There was a long pause as silence filled the room, broken only by the distant sound of a siren from the street below. For a minute I had the paranoid fantasy it was the first wave of the police SWAT team heading downtown to shoot it out with us.
Finally Bill turned back and fixed me with a questioning look. "Are you really serious about this asshole idea?"
"It's not without appeal."
"Walton, you dumb fuck, do this and you'll never work in this town again."
"I'm well aware of that."
"Nobody'd hire you to fight a dog summons, let alone a takeover." Bill turned to Tam. "Talk sense to this man."
"It was my idea."
"You're both crazy." He walked over to the bar and poured some more Scotch into his glass. "But what the hell. I've seen enough to know we'd damned sure better start taking this country back into our own hands one way or another."
"So you'll help?" She was watching him like a hawk.
"Well, now, what's life for, gentle lady"-he grinned-"except to kick ass now and again. Somebody's got to throw a monkey wrench into Noda's operation. If you think you can do it, then count me in. If nothing else, maybe we can cause a few waves down on the Potomac."
What am I hearing? I found myself wondering. Dr. William J. Henderson, capitalism's pillar of sober reappraisal, entertaining a scenario straight from a CIA handbook?
Of course, Bill still hadn't heard the second half of the play.
"Fine, we could use your help on the setup." I glanced at the row of CRT screens behind the bar. "First there's the matter of getting control of DNI's supercomputer, and then we'll need somebody with trading experience. Is there any chance you could bring in one of your boys to oversee that end?"

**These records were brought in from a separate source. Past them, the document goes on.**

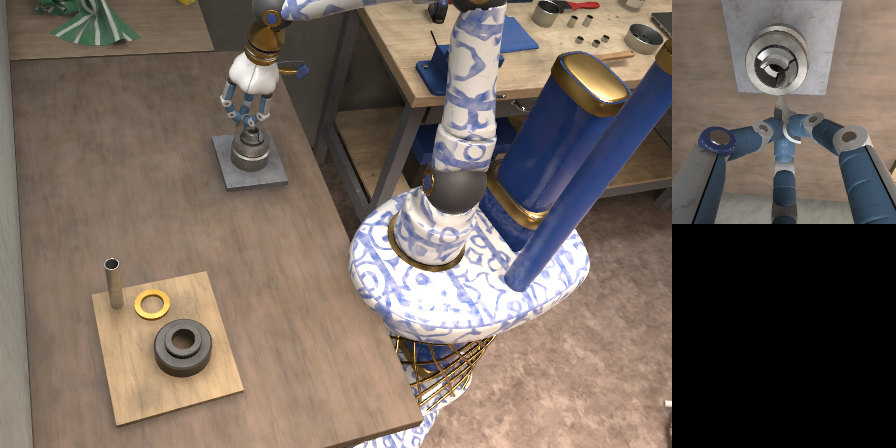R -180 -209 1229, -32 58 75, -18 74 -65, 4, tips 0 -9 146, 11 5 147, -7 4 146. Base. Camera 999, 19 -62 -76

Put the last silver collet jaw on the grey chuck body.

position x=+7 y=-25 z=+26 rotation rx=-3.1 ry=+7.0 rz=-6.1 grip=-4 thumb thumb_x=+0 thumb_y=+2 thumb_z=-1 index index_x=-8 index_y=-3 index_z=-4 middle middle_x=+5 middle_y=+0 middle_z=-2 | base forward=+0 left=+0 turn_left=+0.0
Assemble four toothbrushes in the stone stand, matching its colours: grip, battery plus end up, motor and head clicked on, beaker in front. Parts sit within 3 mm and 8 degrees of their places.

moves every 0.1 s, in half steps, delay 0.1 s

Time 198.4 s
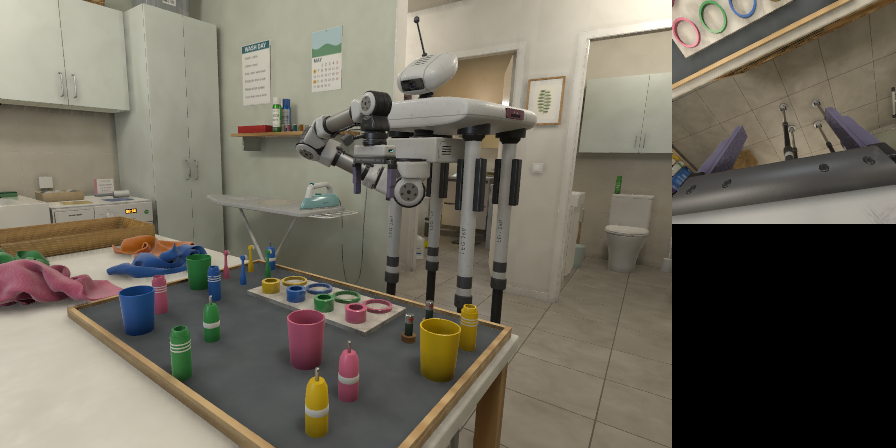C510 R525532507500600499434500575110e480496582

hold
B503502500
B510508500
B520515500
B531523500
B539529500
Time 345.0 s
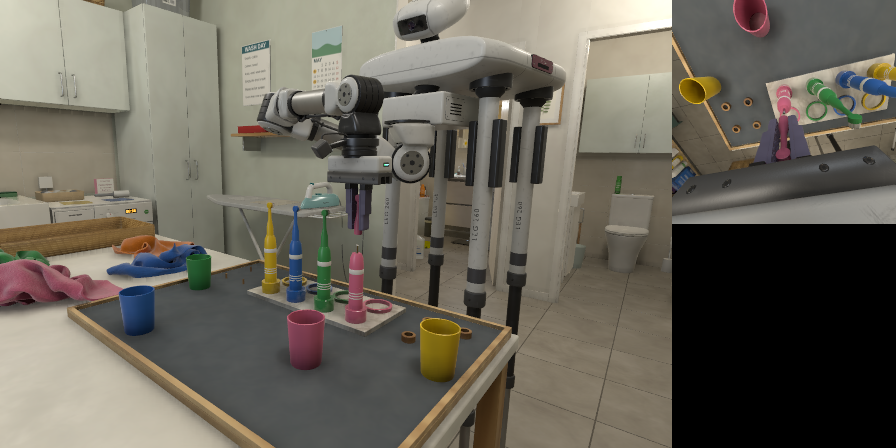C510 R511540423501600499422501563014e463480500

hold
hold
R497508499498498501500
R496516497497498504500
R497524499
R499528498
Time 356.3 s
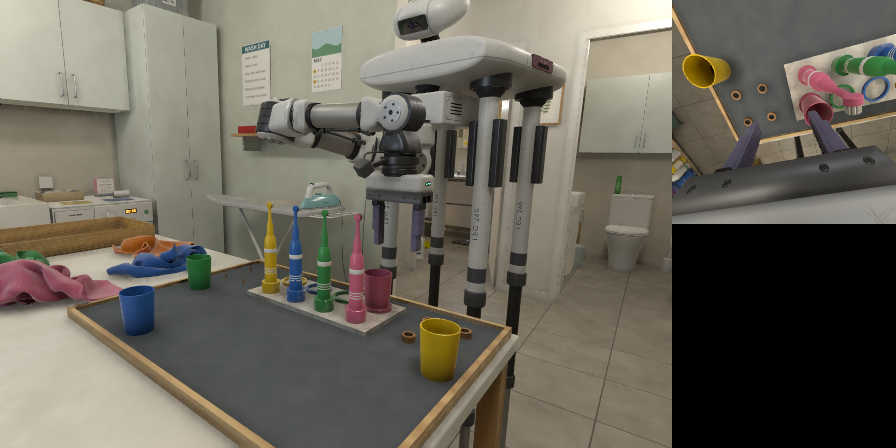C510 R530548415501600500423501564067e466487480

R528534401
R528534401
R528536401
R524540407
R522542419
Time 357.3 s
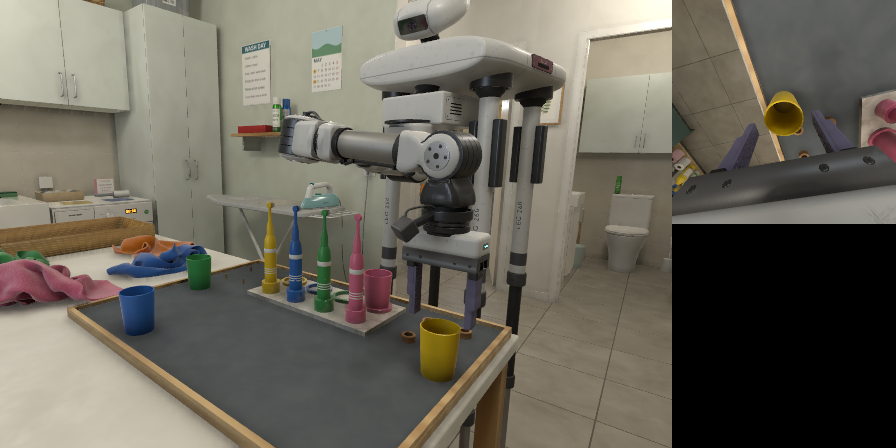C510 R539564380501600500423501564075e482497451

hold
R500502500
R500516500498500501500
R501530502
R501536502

"How do you figure on running it?"
"I'd guess our best shot is to stay off-exchange as much as possible. Use Jeffries, third-market outfits like that. And also keep the money offshore, international, with a lot of separate bank connections to handle the transfers. Maybe also float some of the interim liquidity in overnight paper to cover our tracks, just so we can generally keep the lid on everything as long as we can."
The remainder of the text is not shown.